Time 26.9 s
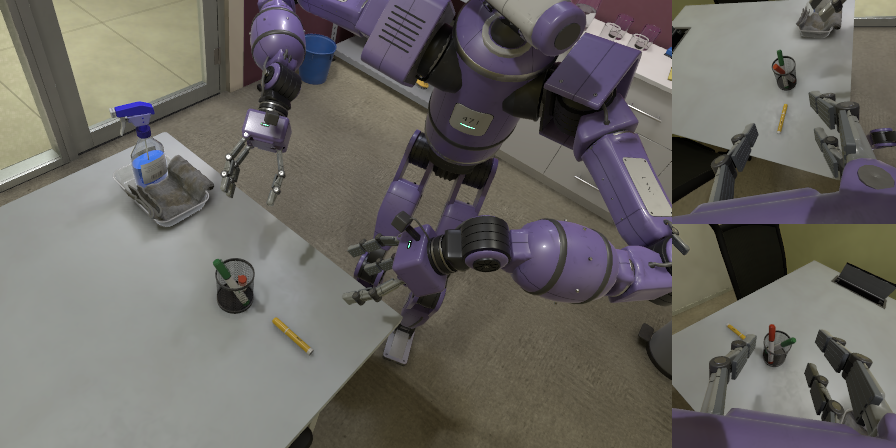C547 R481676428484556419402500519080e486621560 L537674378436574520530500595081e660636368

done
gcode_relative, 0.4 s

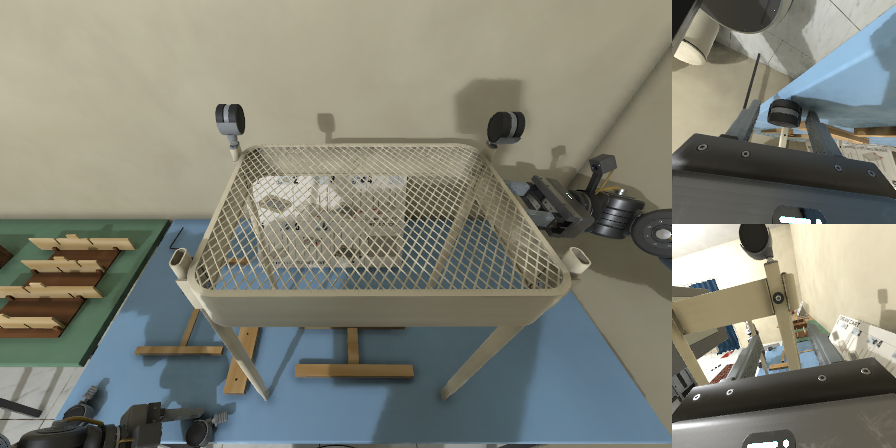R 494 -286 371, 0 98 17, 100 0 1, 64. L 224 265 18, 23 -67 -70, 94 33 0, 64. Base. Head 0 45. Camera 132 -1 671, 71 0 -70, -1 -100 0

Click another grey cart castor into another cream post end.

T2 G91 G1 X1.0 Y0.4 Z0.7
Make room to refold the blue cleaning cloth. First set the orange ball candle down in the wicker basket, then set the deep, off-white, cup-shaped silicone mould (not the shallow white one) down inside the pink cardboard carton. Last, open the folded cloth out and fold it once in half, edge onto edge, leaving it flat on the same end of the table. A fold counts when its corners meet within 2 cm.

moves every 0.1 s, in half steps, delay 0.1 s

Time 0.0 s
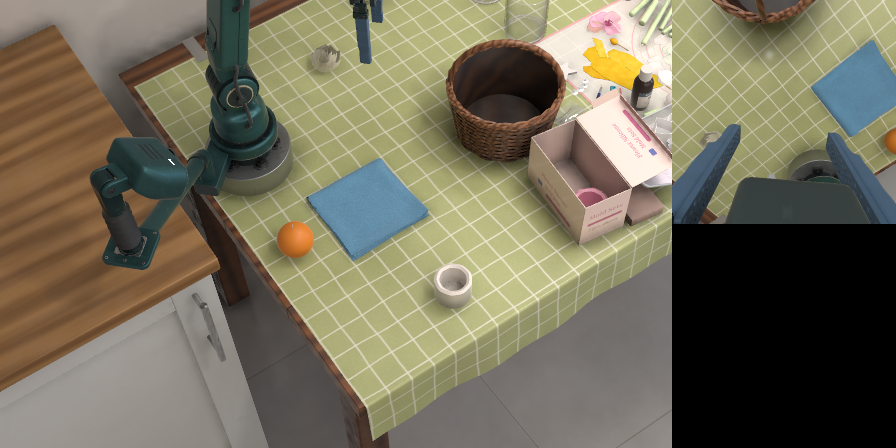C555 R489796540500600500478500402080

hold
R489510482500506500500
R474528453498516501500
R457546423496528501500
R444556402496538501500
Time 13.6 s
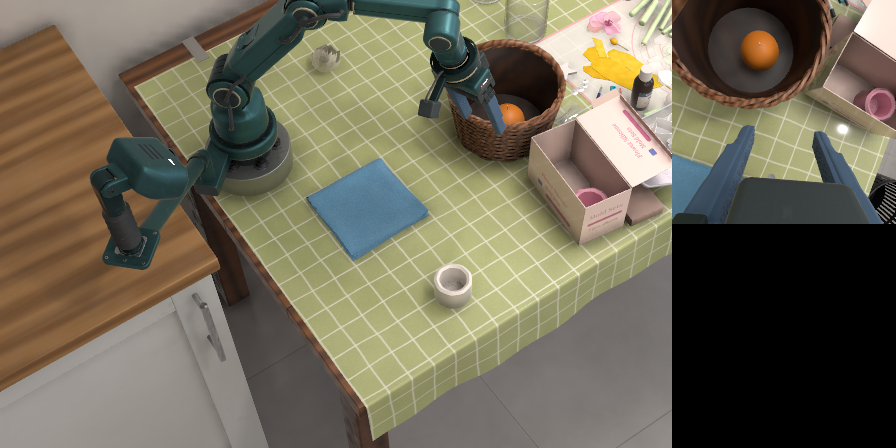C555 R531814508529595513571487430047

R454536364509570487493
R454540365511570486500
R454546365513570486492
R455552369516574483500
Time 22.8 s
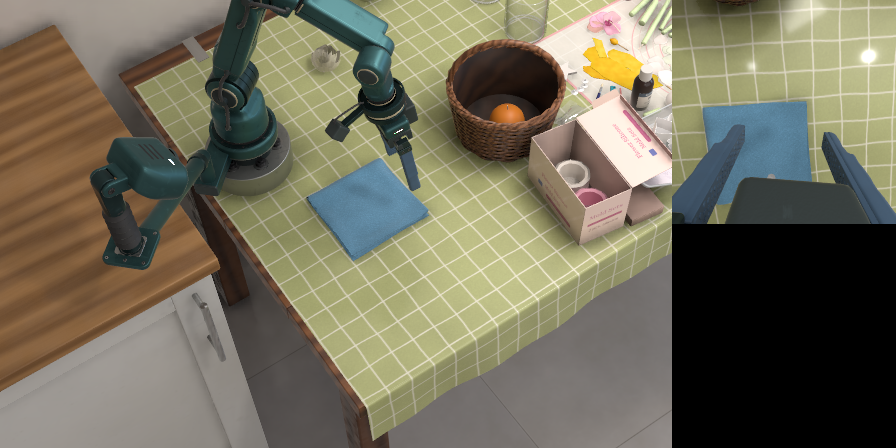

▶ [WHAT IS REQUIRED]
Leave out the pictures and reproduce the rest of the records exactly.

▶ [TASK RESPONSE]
Time 26.9 s
C547 R481676428484556419402500519080e486621560 L537674378436574520530500595081e660636368

done
gcode_relative, 0.4 s

R 494 -286 371, 0 98 17, 100 0 1, 64. L 224 265 18, 23 -67 -70, 94 33 0, 64. Base. Head 0 45. Camera 132 -1 671, 71 0 -70, -1 -100 0

Click another grey cart castor into another cream post end.

T2 G91 G1 X1.0 Y0.4 Z0.7
Make room to refold the blue cleaning cloth. First set the orange ball candle down in the wicker basket, then set the deep, off-white, cup-shaped silicone mould (not the shallow white one) down inside the pink cardboard carton. Last, open the folded cloth out and fold it once in half, edge onto edge, leaving it flat on the same end of the table. A fold counts when its corners meet within 2 cm.

moves every 0.1 s, in half steps, delay 0.1 s

Time 0.0 s
C555 R489796540500600500478500402080

hold
R489510482500506500500
R474528453498516501500
R457546423496528501500
R444556402496538501500
Time 13.6 s
C555 R531814508529595513571487430047

R454536364509570487493
R454540365511570486500
R454546365513570486492
R455552369516574483500
Time 22.8 s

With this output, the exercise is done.